A nonsymmetric operad (or simply operad) in the category of sets consists of a graded set $${\mathcal O}= \coprod_{n\geq 0} {\mathcal O}(n)$$, a distinguished unit element $$1\in {\mathcal O}(1)$$ , and partial composition mappings $$\circ_i: {\mathcal O}(n)\times {\mathcal O}(m)\to {\mathcal O}(n+m-1)$$ for $$1\leq i\leq n$$, $$m\geq 1$$. Partial composition can be thought of as a mapping that associates to $$x: X^n\to X$$ and $$y: X^m\to X$$ a function defined as $(x\circ_i y) (t_1, \cdots, t_{n+m-1}) = x(t_1, \cdots, t_{i-1}, y(t_i, \cdots, t_{i+m-1}), t_{i+m}, \cdots, t_{n+m-1}).$ This brings us to the following three axioms for mappings $$\circ_i$$ and for the unit element where $$x\in {\mathcal O}(n), y\in {\mathcal O}(m)$$, and $$z\in {\mathcal O}$$: \begin{gather*} (x\circ_i y)\circ_{i+j-1} z = x\circ_i (y\circ_j z ), \quad 1\leq i \leq n, \quad 1\leq j \leq m,\\ (x\circ_i y)\circ_{j+m-1} z = (x\circ_j z)\circ_i y, \quad 1\leq i < j \leq n, \\ 1\circ_1 x = x = x\circ_i 1, \quad 1\leq i \leq n. \end{gather*}
If all $${\mathcal O}(n)$$ are finite, then the Hilbert series defined by $${\mathcal H}_{{\mathcal O}}(t):= \sum\limits_{n\geq 1}{\mathcal O}(n)t^n$$.
The magmatic operad $$Mag$$ can be considered as the graded set of all the binary trees where the set $$Mag(n)$$ consists of all binary trees of arity $$n\geq 1$$. $$Mag(1)$$ has a single element, which is the unit.
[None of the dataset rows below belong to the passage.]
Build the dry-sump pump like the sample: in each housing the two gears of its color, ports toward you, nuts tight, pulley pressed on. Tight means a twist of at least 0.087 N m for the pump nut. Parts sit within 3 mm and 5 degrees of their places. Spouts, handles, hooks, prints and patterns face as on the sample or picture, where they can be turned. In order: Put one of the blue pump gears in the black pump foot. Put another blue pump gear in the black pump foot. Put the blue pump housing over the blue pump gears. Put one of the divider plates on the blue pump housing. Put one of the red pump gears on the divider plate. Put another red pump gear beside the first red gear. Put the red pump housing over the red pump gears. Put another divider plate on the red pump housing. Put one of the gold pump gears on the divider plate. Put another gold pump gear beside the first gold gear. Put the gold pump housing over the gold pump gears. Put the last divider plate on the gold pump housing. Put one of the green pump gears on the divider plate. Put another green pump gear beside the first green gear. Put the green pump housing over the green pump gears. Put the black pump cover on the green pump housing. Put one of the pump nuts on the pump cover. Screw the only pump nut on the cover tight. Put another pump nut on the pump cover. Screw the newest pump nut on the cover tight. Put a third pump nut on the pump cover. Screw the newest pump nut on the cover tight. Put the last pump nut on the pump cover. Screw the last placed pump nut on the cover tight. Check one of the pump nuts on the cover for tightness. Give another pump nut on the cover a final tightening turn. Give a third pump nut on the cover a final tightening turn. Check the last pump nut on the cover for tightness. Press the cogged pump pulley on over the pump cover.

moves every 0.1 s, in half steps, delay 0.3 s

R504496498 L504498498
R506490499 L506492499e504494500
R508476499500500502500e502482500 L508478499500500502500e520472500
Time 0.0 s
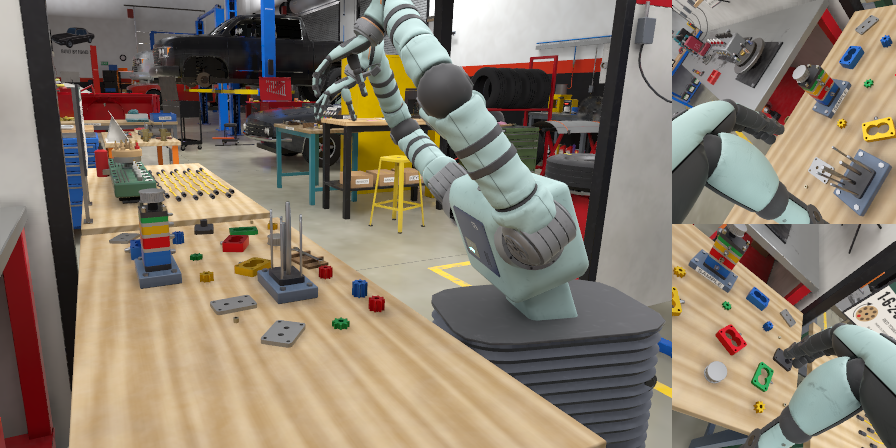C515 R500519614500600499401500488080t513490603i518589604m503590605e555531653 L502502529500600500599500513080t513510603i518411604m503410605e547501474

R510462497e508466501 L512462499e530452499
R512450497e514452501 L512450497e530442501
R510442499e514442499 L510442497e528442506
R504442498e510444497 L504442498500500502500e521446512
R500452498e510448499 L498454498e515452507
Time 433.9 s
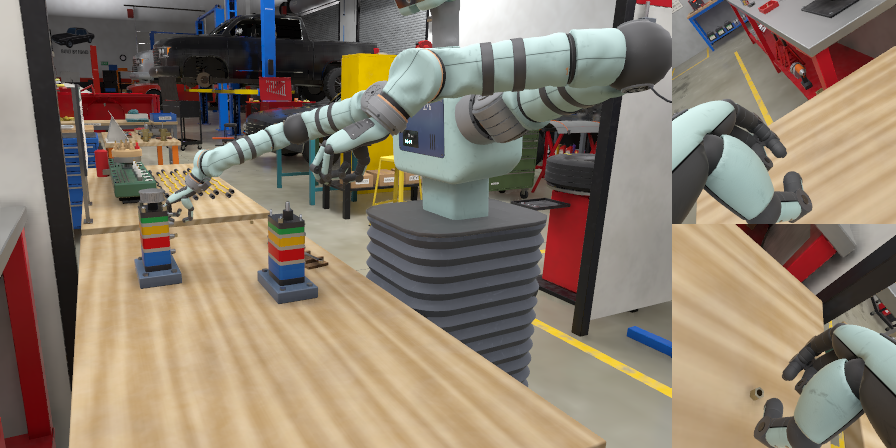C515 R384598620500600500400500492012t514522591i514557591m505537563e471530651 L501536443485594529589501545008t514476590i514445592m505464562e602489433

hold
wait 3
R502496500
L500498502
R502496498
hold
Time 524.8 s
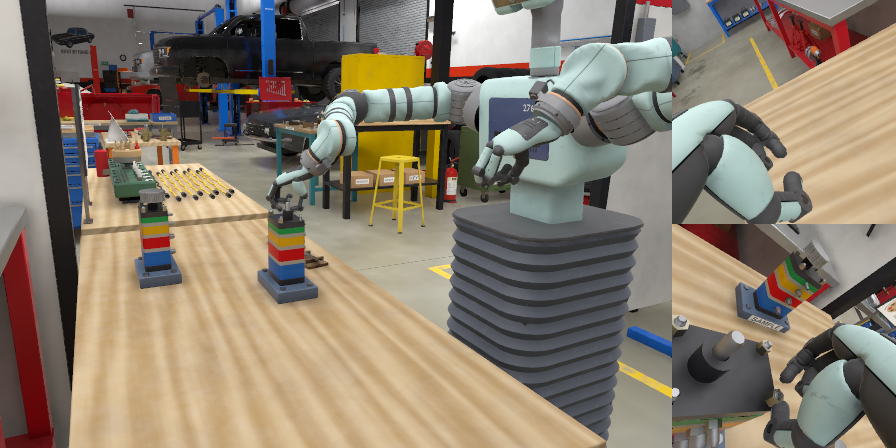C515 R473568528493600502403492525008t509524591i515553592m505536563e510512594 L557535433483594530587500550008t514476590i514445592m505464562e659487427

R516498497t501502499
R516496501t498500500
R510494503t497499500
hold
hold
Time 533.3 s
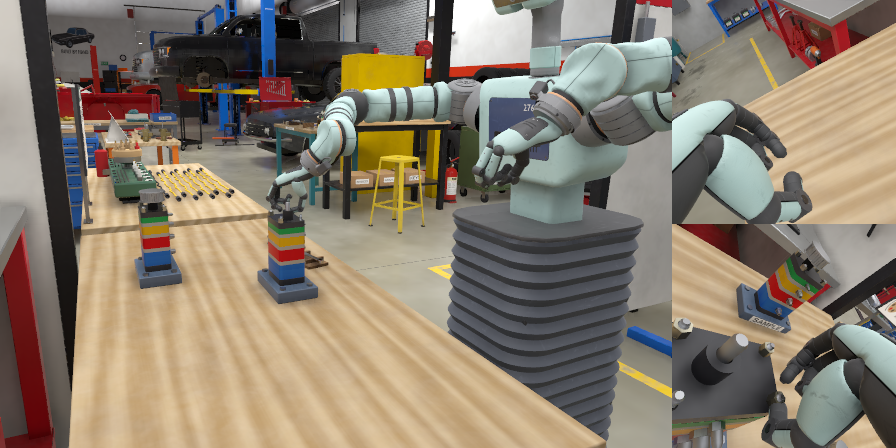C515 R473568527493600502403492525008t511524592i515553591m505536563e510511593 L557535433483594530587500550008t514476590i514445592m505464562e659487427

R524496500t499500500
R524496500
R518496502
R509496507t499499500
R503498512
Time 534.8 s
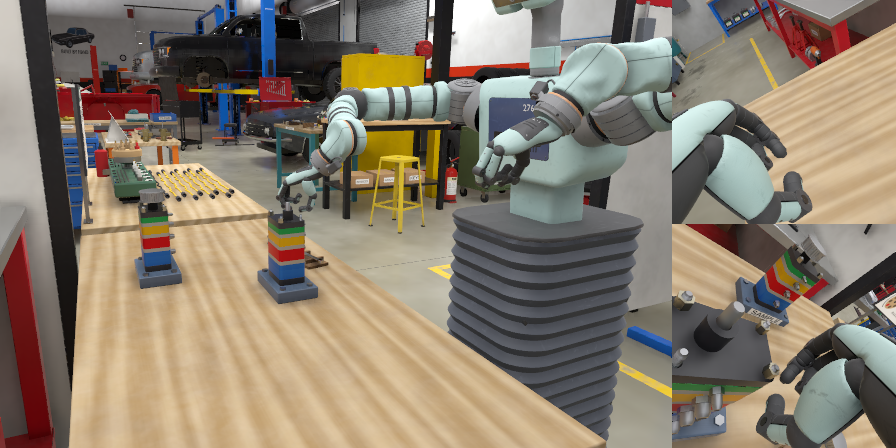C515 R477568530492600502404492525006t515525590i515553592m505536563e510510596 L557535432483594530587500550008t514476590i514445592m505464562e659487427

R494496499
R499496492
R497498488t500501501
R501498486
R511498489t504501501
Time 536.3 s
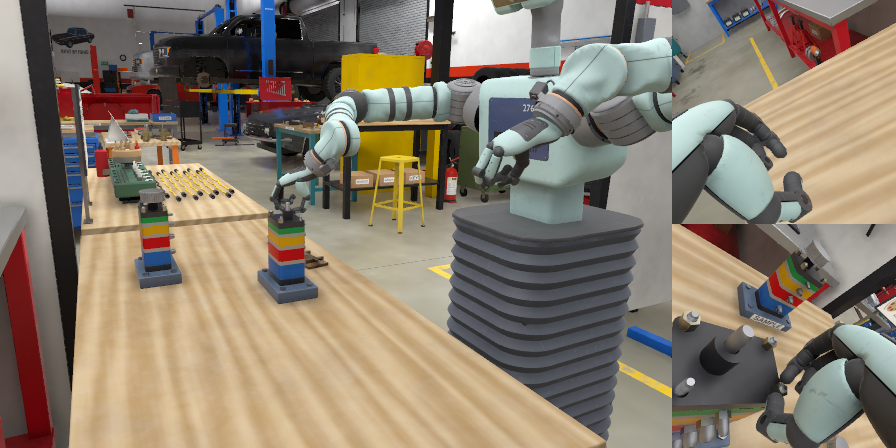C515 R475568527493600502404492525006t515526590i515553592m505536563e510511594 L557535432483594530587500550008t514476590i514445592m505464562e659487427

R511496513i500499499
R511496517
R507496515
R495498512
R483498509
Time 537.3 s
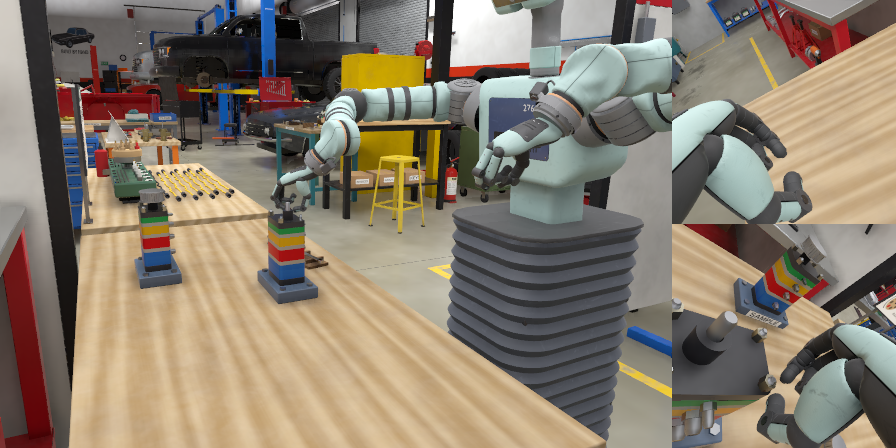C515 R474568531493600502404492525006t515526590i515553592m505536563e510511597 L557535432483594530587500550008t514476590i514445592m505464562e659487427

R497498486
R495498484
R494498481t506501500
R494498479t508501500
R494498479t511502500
The number of elements of the set $$Mag(n)$$ is equal to $$(n-1)$$st Catalan number. Therefore, the Hilbert series for $$Mag$$ operad is equal to the series $${\mathcal H}_{Mag}(t)= \sum\limits_{n\geq 1} \binom {2n-2}{n-1} \frac{1}{n} t^n$$. (There was a typo in this formula in the article under review, and we have corrected it.)
For binary trees, rotations to the right [D.E. Knuth, The art of computer programming. Vol. 3: Sorting and searching. 2nd ed. Bonn: Addison-Wesley (1997; Zbl 0883.68015), Page 481] are defined. For any two binary trees $$t_1$$, $$t_2$$ having the same number of leaves $$n$$, the order relation $$t_1 \leq t_2$$ is defined if $$t_2$$ can be obtained from $$t_1$$ by a finite sequence of rotations to the right, or $$t_1=t_2$$. This allows one to define the Tamari order relation on $$Mag(n)$$ introduced by D. Tamari [The algebra of bracketings and their enumeration. Nieuw Arch. Wiskd., III. Ser. 10, 131–146 (1962; Zbl 0109.24502)].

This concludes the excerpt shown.